1995, Norrish et al. 1995, Wieslisbach et al. 1997). Another recently recognized risk factor is a high concentration
of the amino acid, homocysteine, in plasma (Welsh et al. 1998).
A high level of risk factors for cardiovascular disease can mitigate
any cardioprotective effects of moderate alcohol and wine consumption.
In addition, above moderate consumption, the effects of the excessive
consumption of alcohol are additive to any other risk factors
for cardiovascular disease, increasing the risk by two to three-times
(Beilin and Puddey 1996, Puddey et al. 1998, Yusuf et al. 1998). Therefore, there are some moderate consumers of wine,
such as diabetics, whose risk of cardiovascular disease may be
increased rather than decreased.
In Australia, over 50% of men and women are overweight and 20%
are actually obese, having a BMI greater than 30 kg/m2. Blood
fat disturbance in combination with high blood pressure and type
2 diabetes often occur together in susceptible individuals, and
is referred to as the metabolic syndrome (Reaven 1993). The
blood fat disturbance relates to being overweight or obese, especially
in individuals who store their fat in the abdominal area. An excess
of toxic free fatty acids in the blood stream may cause or contribute
to the insulin sensitivity and impaired insulin function observed
with this syndrome, which generally eventually develops into type
2 diabetes. Another potential beneficial health effect of alcohol
is the improvement of insulin sensitivity, possibly by reducing
the concentration of free fatty acids in blood (Avogaro et al.
2002). In turn, the improved insulin sensitivity lowers the concentration
of insulin, glucose and triglycerides in the blood, and increases
that of HDL. Additionally, LDL particles become less dense, less
adherent and less easily oxidized.
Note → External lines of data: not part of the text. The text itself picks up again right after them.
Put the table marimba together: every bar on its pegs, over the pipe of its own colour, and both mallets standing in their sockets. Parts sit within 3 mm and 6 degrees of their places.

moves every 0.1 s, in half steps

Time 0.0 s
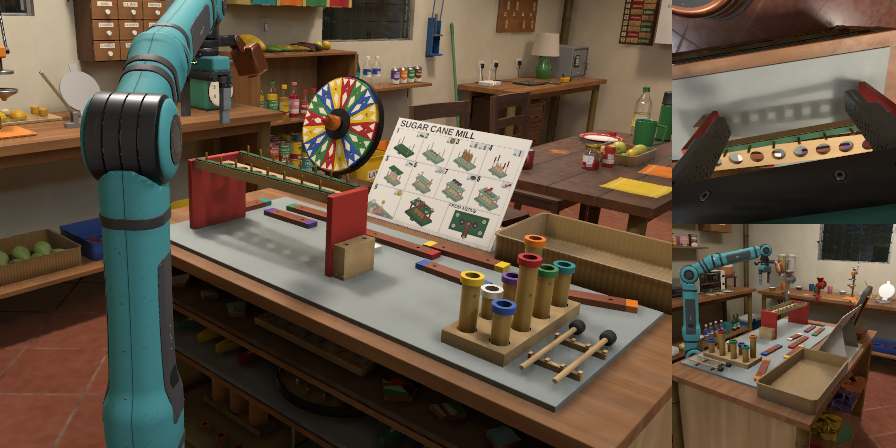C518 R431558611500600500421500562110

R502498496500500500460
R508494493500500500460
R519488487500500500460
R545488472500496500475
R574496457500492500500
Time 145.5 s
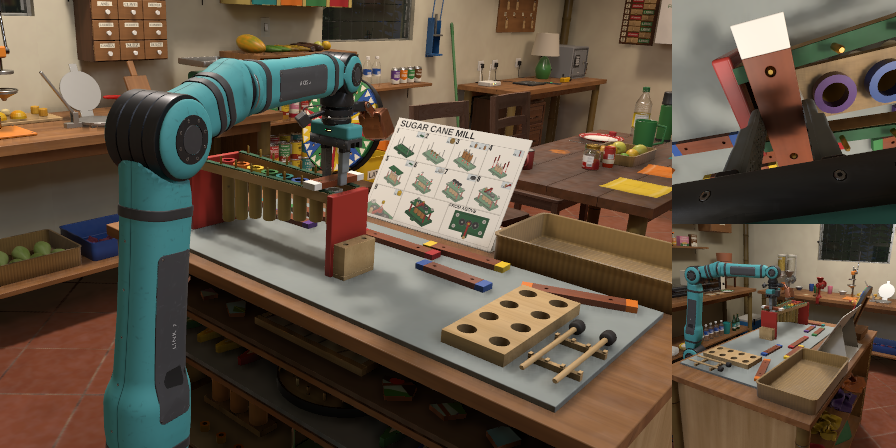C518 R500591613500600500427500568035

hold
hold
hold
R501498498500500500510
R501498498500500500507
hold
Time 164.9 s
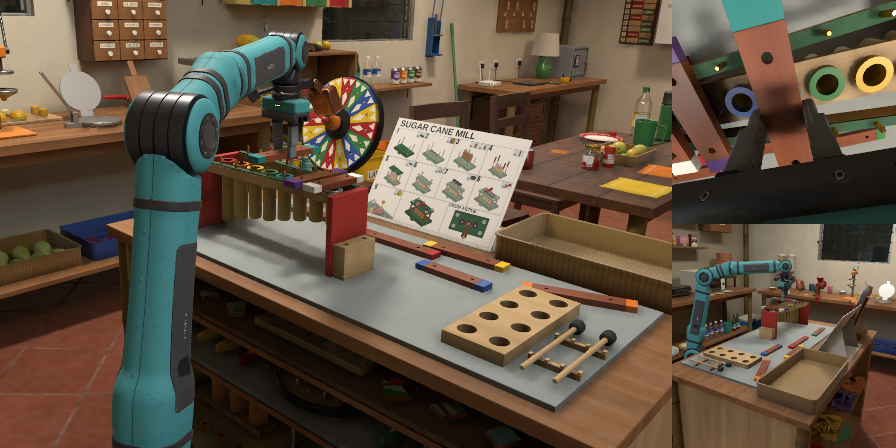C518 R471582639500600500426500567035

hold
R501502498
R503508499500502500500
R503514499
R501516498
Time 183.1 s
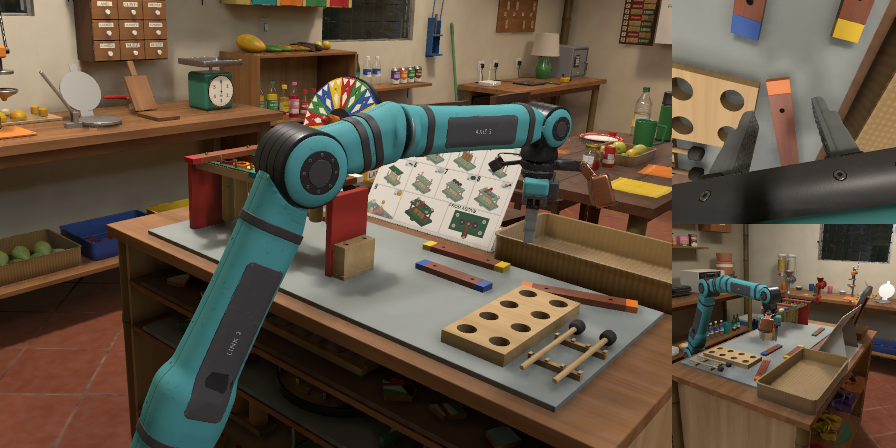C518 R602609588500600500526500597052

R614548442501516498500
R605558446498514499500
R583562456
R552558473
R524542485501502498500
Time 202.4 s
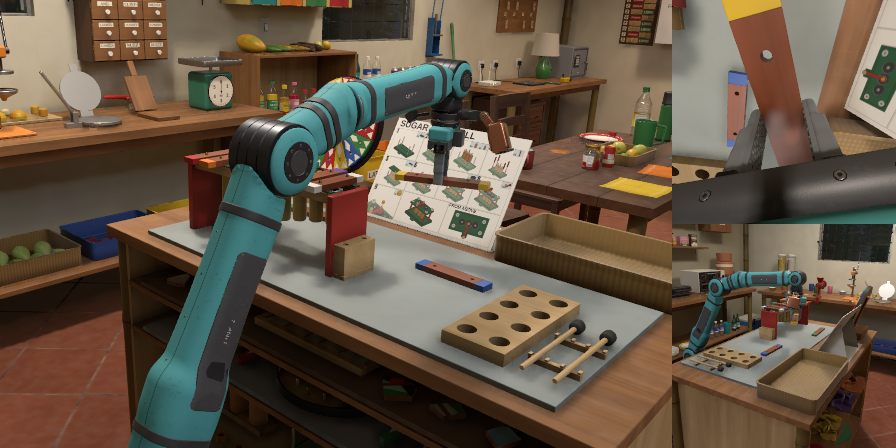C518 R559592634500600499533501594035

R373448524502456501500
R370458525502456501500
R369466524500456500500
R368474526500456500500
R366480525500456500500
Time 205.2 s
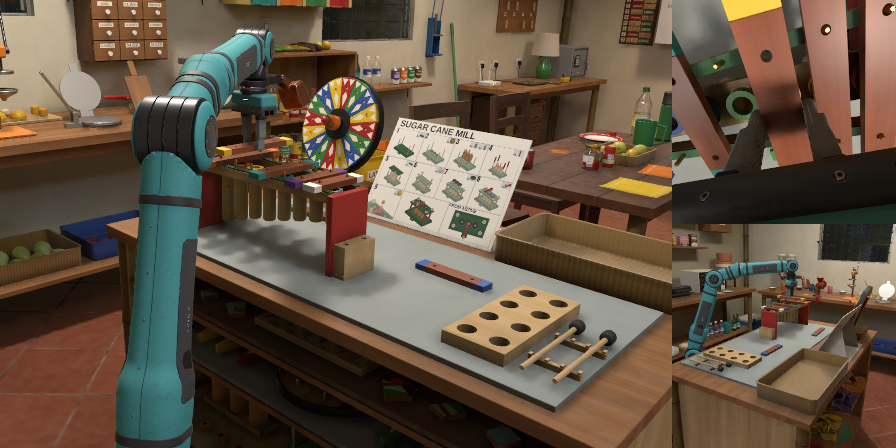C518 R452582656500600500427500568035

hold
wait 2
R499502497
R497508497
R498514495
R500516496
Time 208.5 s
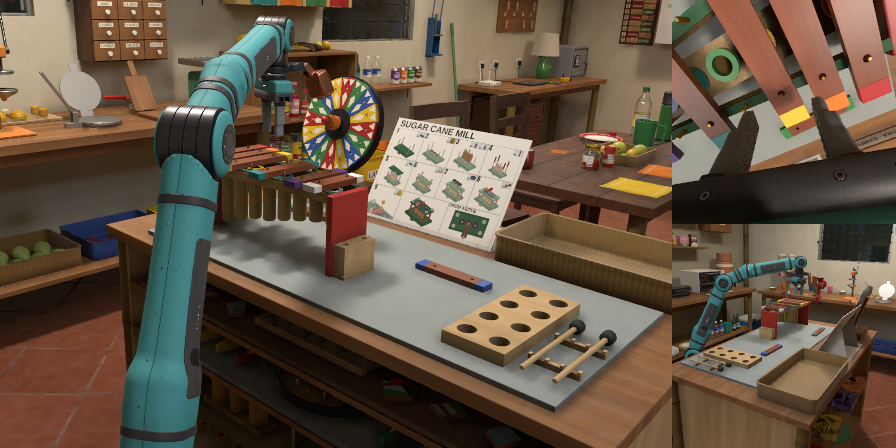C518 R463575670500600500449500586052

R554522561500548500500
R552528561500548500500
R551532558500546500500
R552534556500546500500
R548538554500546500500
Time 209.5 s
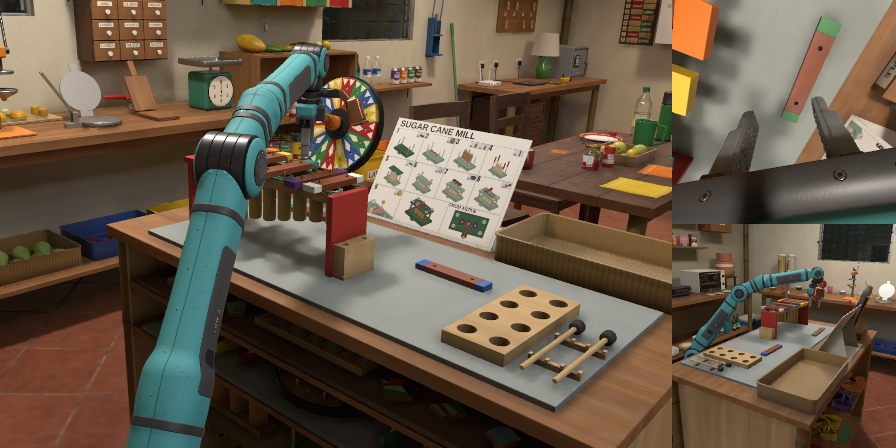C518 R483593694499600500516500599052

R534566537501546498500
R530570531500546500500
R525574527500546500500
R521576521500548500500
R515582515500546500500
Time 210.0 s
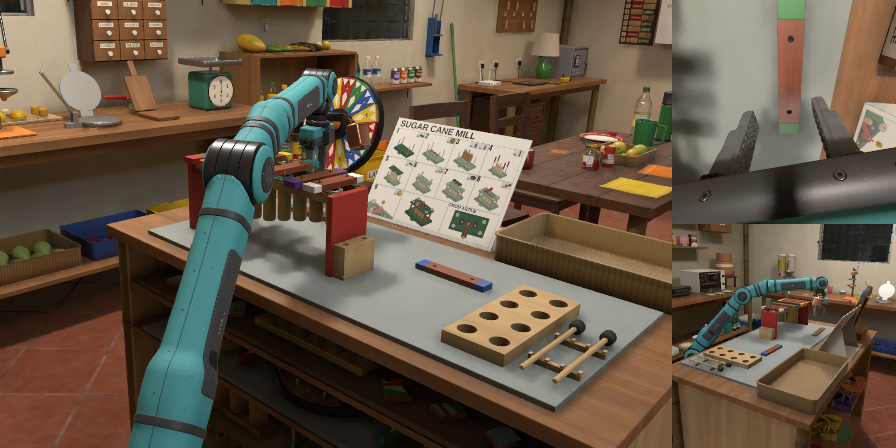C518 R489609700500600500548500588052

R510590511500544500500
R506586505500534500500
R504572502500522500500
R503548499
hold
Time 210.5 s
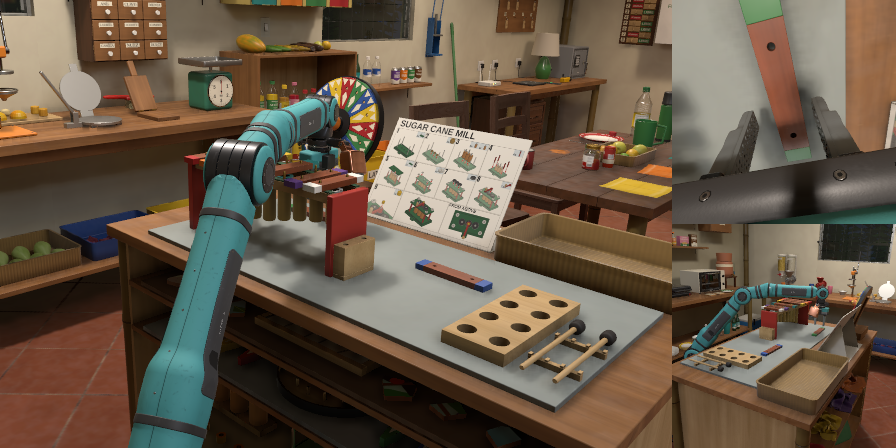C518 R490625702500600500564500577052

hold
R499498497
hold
Altogether, this reduces the
risk of developing type 2 diabetes, as well as improving control
of blood glucose and reducing the risk of cardiovascular disease
in type 2 diabetics, who have a greater risk of cardiovascular
disease compared with healthy individuals (Ajani et al. 2000a,
Solomon et al. 2000). Indeed, epidemiological studies suggest
that regular and moderate alcohol consumption significantly reduces
the risk of developing type 2 diabetes (Ajani et al. 2000b, Hu
et al. 2001). The American Diabetes Association now advises that
moderate alcohol consumption by type 2 diabetics should not be
routinely discouraged (Solomon et al. 2000).
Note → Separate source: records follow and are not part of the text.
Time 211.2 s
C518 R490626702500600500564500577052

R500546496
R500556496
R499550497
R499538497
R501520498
The American Heart Association recommends that the concentration
of homocysteine in plasma should be maintained below 10 mmol/L.
Homocysteine is closely linked to the metabolism of the essential
amino acid, methionine. It has a direct toxic effect on the lining
of blood vessels that alters their function (Bellamy et al. 1998)
and leads to key early steps in the atherogenic process. Three
micronutrients are important cofactors in homocysteine metabolism.
Folate and vitamin B12 are cofactors for the methylation of homocysteine
to methionine, and vitamin B6 is involved in its breakdown. Deficiency
of any of these micronutrients leads to a higher concentration
of homocysteine and increased risk. It has recently been proposed
that the presence of folate and vitamin B6 in beer may lead to
a beverage-specific advantage through lowering of homocysteine
concentration (van der Gaag et al. 2000). While high or abusive
alcohol consumption is associated with an increased plasma concentration
of homocysteine (Cravo et al. 1996, Bleich et al. 2001), but the
effect of low to moderate consumption on the concentration of
homocysteine has been inconsistent (Ayaori et al. 2000, Cuevas
et al. 2000).
The severely obese (BMI >35 kg/m2) are at increased risk of type
2 diabetes, cardiovascular morbidity and mortality. In a study
of 486 severely obese subjects, their pattern of alcohol consumption
was monitored and their risk of cardiovascular disease determined.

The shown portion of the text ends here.